Archives Housekeeping¶

Overview¶

If you use archives to store data on long term object storage, you will need to define a strategy to clean old data.

The Punch provides a ready-to-use archives-housekeeping application. It can be included in one of your channel to clean old data periodically.

Prerequisites¶

Elastic mapping¶

The archives-housekeeping application reads archives metadata from Elasticsearch. When archiving, metadata should be indexed on an index configured with mapping_archive.json.

Here is the command to load this mapping on the Standalone:

curl -X POST localhost:9200/_template/mapping_archive \
      -H "Content-Type: application/json" \
      -d @$PUNCHPLATFORM_CONF_DIR/resources/elasticsearch/mapping_archive.json

Permissions¶

In case of filesystem, do not forget to give read+write permissions to the archive folder. When running this application in Shiva, the Punch daemon user must have those permissions on the archive data.

Configuration¶

Here is a configuration example from standalone that cleans

data older than 1 hour on File System

data older than 3 days on Minio

archiving_pools:
  # File system
  - devices_addresses:
      - file:///tmp/archive-logs/storage
    pool: mytenant
    retention: 1h
    max_deletion_percentage: 100
    es_cluster_id: common
    es_index: mytenant-archive
    es_bulk_size: 1000
    es_timeout: 10s
    delete_metadata: all_devices

  # Minio
  - devices_addresses:
      - http://localhost:9200
    pool: mytenant
    retention: 3d
    max_deletion_percentage: 100
    es_cluster_id: common
    es_index: mytenant-archive
    es_bulk_size: 1000
    es_timeout: 10s
    delete_metadata: all_devices
    access_key: minioadmin
    secret_key: minioadmin

Parameters¶

Mandatory Parameters¶

devices_addresses (array of string)

Array of devices addresses.
For Ceph, the address is the absolute path to the ceph cluster configuration file.
with format ceph_configuration://<path>.
For File-System, the address is the absolute path of the archive root directory with format file:///<path>.
For Minio, the address is the URL to the Minio cluster with format http://<url>.
pool (string)

Archiving pool name. It is the tenant name by default.
retention (string)

Retention time. All data with batch.latest_ts older than specified retention will be deleted.

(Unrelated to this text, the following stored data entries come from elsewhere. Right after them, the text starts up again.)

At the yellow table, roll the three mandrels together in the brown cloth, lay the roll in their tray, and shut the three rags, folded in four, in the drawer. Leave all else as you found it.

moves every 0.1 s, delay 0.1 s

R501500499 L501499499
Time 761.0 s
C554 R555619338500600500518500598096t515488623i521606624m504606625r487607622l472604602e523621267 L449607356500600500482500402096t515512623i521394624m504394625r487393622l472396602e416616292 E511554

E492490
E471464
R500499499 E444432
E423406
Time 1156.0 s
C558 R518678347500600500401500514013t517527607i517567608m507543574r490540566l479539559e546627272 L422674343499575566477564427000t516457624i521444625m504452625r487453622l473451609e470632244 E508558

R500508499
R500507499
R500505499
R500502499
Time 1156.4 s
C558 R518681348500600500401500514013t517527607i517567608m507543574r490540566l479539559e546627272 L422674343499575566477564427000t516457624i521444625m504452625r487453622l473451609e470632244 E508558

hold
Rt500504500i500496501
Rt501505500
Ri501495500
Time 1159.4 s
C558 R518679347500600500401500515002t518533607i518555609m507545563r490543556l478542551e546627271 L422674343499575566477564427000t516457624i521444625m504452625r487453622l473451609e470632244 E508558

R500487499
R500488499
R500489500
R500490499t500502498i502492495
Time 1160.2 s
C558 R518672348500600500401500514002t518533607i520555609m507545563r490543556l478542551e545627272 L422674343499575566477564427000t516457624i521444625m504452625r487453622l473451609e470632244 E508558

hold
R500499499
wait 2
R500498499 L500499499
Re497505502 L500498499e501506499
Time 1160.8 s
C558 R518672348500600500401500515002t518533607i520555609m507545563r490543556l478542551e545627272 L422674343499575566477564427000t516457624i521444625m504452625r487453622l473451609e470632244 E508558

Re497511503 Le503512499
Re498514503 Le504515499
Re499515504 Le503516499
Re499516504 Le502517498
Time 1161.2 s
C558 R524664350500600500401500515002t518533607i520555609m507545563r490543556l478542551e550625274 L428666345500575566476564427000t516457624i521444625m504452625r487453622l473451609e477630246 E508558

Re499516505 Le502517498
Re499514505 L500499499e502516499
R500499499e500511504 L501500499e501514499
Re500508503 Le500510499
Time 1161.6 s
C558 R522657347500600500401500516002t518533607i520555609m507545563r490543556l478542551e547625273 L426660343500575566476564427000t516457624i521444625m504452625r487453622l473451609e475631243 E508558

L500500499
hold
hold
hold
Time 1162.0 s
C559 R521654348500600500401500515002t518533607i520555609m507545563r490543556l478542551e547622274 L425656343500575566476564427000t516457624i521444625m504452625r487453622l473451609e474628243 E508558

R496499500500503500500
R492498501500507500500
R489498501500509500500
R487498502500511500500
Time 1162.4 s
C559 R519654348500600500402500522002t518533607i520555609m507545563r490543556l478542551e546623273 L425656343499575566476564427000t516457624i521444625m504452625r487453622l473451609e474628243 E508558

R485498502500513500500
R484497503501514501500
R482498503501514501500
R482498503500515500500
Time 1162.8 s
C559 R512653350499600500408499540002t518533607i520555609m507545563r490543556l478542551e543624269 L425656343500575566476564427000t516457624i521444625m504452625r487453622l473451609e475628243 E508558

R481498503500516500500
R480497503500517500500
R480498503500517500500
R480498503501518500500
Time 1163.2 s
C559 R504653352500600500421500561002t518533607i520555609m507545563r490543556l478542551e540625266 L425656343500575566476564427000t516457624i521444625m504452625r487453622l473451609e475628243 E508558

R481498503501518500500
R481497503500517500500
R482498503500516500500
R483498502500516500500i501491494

Available formats:
- Seconds : 30s, 30secs, 30seconds.
- Minutes : 1m, 10mins, 2minutes.
- Hours : 1h, 1hrs, 1hours.
- Days : 1d, 1day, 1days.
max_deletion_percentage (decimal)

Maximum deletion percentage compared with the whole cluster data. This feature exists to prevent accidental deletion: operation will fail if we ask to delete more that x% of data.
Set to 100.0 to disable this protection.
es_cluster_id (string)

Elasticsearch cluster used to store objects meta-data.
es_index (string)

Elasticsearch index containing objects meta-data (will be appended -*)

Security Parameters¶

credentials.user (string)

Username to authenticate to ES cluster. Needs credentials.password configuration.
credentials.password (string)

Password to authenticate to ES cluster. Needs credentials.user configuration.
credentials.token (string)

Token string to authenticate to ES cluster. Needs credentials.token_type configuration.
credentials.token_type (string)

Token type used to authenticate to ES cluster. Needs credentials.token configuration.
ssl (Boolean)

If true, encrypt the connection to the ES cluster with TLS
ssl_private_key (String)

Path to the client's private key for TLS connection
ssl_private_key_password (String)

Password for client's private key for TLS connection
ssl_private_key_alias (String)

Alias for client's private key for TLS connection
ssl_certificate (String)

Path to the client's certificate for TLS connection
ssl_trusted_certificate (String)

Path to the client's CA file for TLS connection
ssl_keystore_location (String)

Path to the client's keystore for TLS connection
ssl_keystore_password (String)

Password for client's keystore for TLS connection
ssl_truststore_location (String)

Path to the client's truststore for TLS connection
ssl_truststore_password (String)

Password for client's truststore for TLS connection
user (string)

Only for Ceph. Ceph user name.
access_key (string)

Only for Minio. Minio access key.
secret_key (string)

Only for Minio. Minio secret key.

Optional Parameters¶

delete_metadata (string)
Deletion strategy regarding metadata. Default: "always". Possible values:
- "always": metadata is always deleted after processing devices.
- "never": metadata is never deleted after processing devices.
- "all_devices": metadata is deleted only when all devices are cleaned by housekeeping. If some devices were not cleaned (because they were not specified or because the application failed to clean the device) then the application updates the metadata to keep the device where the archive is still present. This is the recommended behavior for production.
es_bulk_size (int)

Size of elastic bulk request containing delete and update metadata actions. Default: 1000
es_timeout (String)

Elastic request timeout. Default: 10s

Running in foreground¶

Run the application in foreground on a Punch Operator :

archives-housekeeping /path/to/your/archives-housekeeping.yaml

Running in Shiva¶

Include the application in a Shiva channel. Example from standalone :

version: '6.0'
start_by_tenant: true
stop_by_tenant: true
applications:

  - name: elasticsearch-housekeeping
    runtime: shiva
    cluster: common
    command: elasticsearch-housekeeping
    args:
      - --tenant-configuration-path
      - elasticsearch-housekeeping.json
    apply_resolver_on:
      - elasticsearch-housekeeping.json
    quartzcron_schedule: 0 * * ? * * *

  - name: archives-housekeeping
    runtime: shiva
    cluster: common
    command: archives-housekeeping
    args:
      - archives-housekeeping.yaml
      - --childopts
      - -Xms100m -Xmx500m
    quartzcron_schedule: 0 * * ? * * *
resources: [ ]